Spools of thread of various size and colour stacked on top of one another

It's not a question of "if" the fashion industry incorporates a circular economy mindset into its design practices, but of "when." At least, that's the way Ryerson fashion professor Anika Kozlowski sees it.

With an industry heavily reliant on textiles like resource-intensive cotton and polyester – the latter of which is, like many synthetic textiles, an oil derivative – and the tendency of so many clothing items to end up in landfills, change will have to come eventually. This need for change is what fuels professor Kozlowski's research into sustainability in the fashion design industry.

"You have to design for circularity in the first place," she said.

From early in her career, professor Kozlowski had a combined interest in both environmental science and fashion design. Now, building on her PhD research, she has developed a resource for fashion designers to help build circular economy and sustainability concepts into their design and business models before the first stitches on a garment are even made.

That resource is (re)Design Canvas, a visual tool geared toward small fashion entrepreneurs. The canvas offers building blocks under various topics that designers can use to workshop their ideas, with prompts and questions meant to help the designer keep sustainability in mind while developing their business model.

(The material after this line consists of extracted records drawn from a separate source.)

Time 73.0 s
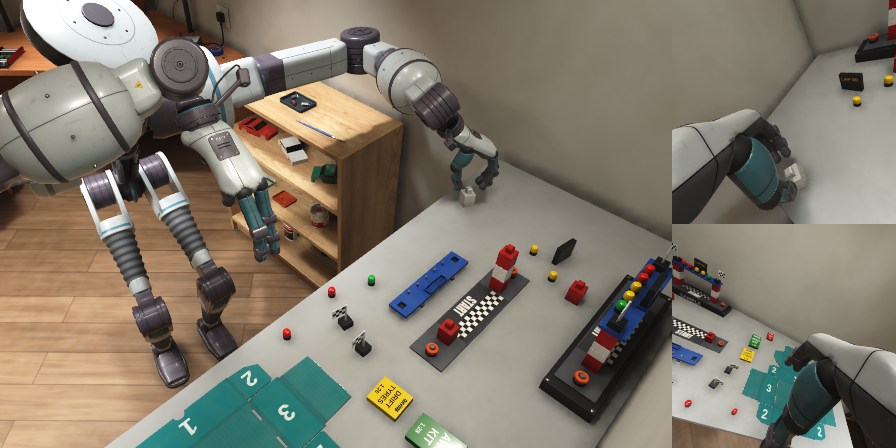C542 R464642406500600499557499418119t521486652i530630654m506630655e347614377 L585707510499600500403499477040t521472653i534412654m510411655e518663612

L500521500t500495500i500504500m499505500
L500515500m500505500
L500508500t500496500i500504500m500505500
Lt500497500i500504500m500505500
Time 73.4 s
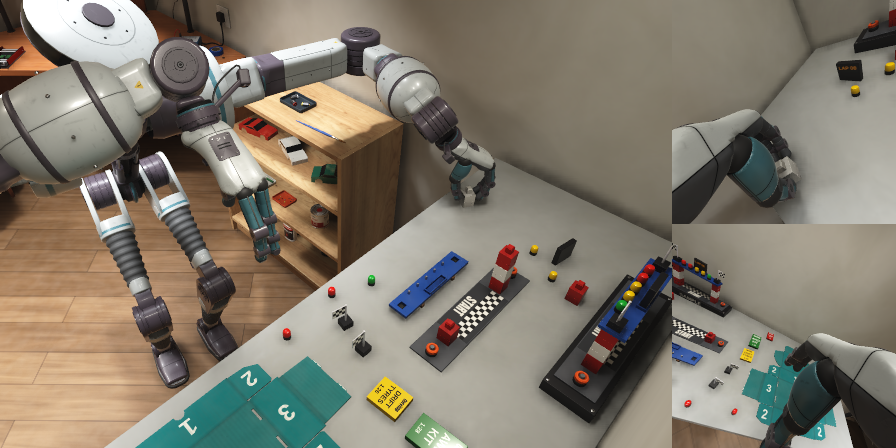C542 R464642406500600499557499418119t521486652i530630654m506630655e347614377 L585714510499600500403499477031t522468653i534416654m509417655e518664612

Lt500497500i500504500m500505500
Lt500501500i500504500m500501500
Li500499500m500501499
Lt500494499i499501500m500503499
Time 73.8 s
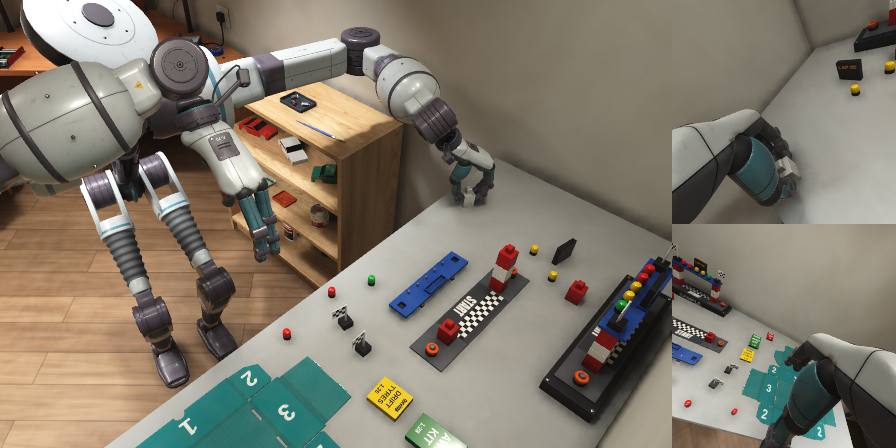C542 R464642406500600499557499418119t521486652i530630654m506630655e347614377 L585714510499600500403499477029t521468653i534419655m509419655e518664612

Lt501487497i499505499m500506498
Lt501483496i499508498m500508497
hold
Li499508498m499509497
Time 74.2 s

Various fashion mannequins depicted from the waste down with "Ryerson University" printed on them

Smaller designers have an advantage over big fashion companies when it comes to trying to be more sustainable, says professor Kozlowski. The smaller size means more flexibility in their design and business practices, allowing them to better adapt to achieve environmental goals. They can consider how to use dye techniques that have clean water or benign outputs, or how to design a compostable T-shirt. They can try to find suppliers who will work with them to achieve greater sustainability, rather than continuing with the industry's tendency towards a linear economy where waste is the inevitable end result.

The (re)Design Canvas was developed in response to the academic literature about design thinking, systems thinking, sustainability in the business of fashion, and strategies and tools for sustainability. Professor Kozlowski went on to do her own fieldwork, interviewing small enterprise, sustainability-based fashion entrepreneurs to better understand their operations.

The research was published in the 2018 article, "The redesign canvas: Fashion design as a tool for sustainability" in the Journal of Cleaner Production. The article was written with Ryerson's Cory Searcy, an industrial engineering and environmental science management professor, and Michal Bardecki, a geography and environmental studies professor.

Part of this research was supported by a grant from the Natural Sciences and Engineering Research Council of Canada.